The days that followed were among the dreariest I can remember. I spent them for the most part at home, sitting at the open window which looked upon the street, and waiting for the advent of the postman.

I was there in the morning an hour before his arrival could reasonably be expected, and I was there all day, and there still an hour after his last round had been made. Every time he came in sight my heart beat furiously; and as the short official note on the knocker came nearer and nearer, I strove in vain to resist the temptation to run down-stairs and await him at the front door. Every man on that beat got to know me, and I grew to be utterly ashamed of myself at last, for day after day went by, and there came no answer to my advertisement and no note from anywhere of Violet's existence. At last the week for which I had prepaid the advertisement expired. I had determined to renew my warning and entreaty if no answer came, and I waited the last part of that day with a throbbing heart. The minutes of the dull, rainy night—it was mid-April by this time—crawled slowly on, and at last I heard the belated knocker at the far end of the street, and hurried on my overcoat and hat in case I should be disappointed once again. Then I slipped down to the door, and waited in the portico. The postman knocked next door, and I was ashamed to show myself; but only a second or two later he appeared with a single letter in his hand.

“Captain Fyffe?” he asked, inquiringly, and I responding “Captain Fyffe,” he handed me the letter.
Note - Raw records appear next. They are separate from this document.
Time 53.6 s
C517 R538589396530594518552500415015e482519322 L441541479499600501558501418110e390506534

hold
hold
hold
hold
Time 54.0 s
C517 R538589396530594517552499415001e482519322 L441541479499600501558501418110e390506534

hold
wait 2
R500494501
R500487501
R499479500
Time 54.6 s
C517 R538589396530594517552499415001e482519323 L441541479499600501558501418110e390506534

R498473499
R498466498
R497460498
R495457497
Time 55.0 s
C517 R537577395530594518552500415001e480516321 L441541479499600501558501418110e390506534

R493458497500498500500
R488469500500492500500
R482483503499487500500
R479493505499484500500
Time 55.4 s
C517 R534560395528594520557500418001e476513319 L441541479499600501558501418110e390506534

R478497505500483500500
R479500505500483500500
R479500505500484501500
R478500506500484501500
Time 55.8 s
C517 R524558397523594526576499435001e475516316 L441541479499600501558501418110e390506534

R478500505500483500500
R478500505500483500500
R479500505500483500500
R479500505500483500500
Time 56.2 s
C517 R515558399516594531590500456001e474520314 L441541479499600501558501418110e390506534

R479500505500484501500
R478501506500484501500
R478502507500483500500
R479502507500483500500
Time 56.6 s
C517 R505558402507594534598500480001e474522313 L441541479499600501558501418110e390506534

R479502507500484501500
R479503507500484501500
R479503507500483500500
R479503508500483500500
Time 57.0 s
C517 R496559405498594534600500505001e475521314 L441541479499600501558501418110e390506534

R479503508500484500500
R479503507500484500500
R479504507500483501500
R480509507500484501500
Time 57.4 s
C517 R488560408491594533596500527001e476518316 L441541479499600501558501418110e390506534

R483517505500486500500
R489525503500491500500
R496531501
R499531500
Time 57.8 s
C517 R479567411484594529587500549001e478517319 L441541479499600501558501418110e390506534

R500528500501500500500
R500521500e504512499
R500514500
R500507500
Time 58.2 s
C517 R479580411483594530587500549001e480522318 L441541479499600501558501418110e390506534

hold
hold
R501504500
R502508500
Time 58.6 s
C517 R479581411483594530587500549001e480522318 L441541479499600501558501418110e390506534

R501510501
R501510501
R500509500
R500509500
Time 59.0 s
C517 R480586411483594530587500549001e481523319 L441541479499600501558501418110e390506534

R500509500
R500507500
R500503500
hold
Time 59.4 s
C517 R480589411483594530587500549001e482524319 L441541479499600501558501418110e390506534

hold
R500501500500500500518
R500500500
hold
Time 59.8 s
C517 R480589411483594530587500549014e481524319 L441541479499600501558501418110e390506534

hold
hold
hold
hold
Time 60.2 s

The superscription was in Violet's hand. I tore it open and read, in embossed letters at the top of the first page, “Scarfell House, Richmond.” Then came this:

“My Dearest,—Is the strange advertisement addressed to
Violet and signed 'John of Itzia' yours? I almost think it
must be, and yet I am half afraid and half ashamed to say
so. But since I left town, nine days ago, I have written
to you every day, and have not received a line in answer. If
you will look in either the Times or the Advertiser, if the
advertisement should not have been put there by yourself,
you will see what I mean. I shall obey its instructions, and
shall post this letter with my own hands. So far I have
given my letters to my maid, and I cannot think of any
reason which could induce her to be wicked enough to destroy
or suppress them. This, at least, will be sure to reach you,
and if my fancy is absurd, I know you well enough to trust
to your forgiveness. If you are not 'John of Itzia,' I can
only fear that something dreadful has happened, for I do not
believe that you could be so unkind as to leave eight
consecutive letters of mine unanswered by a single word. I
have only just seen the advertisement by chance, and if you
are at home when this arrives it ought to reach you at about
nine o'clock. It is very little over an hour's drive to
Richmond, and I beg you to come down at once. If the whole
thing is a mistake, you have still something to explain, and
must have, I am sure a great deal to tell me.
“Yours always,
“Violet.”

I had no sooner read this than, with the letter crumpled in my hand, I dashed into the street and made at full-speed for the nearest cab-stand. Half a dozen whips were waved at me at once, but I walked up and down the line inspecting the horses before I would choose a vehicle. A sorrier lot of screws I never saw, but I chose the one that looked the least unpromising, and gave the driver the word for Richmond.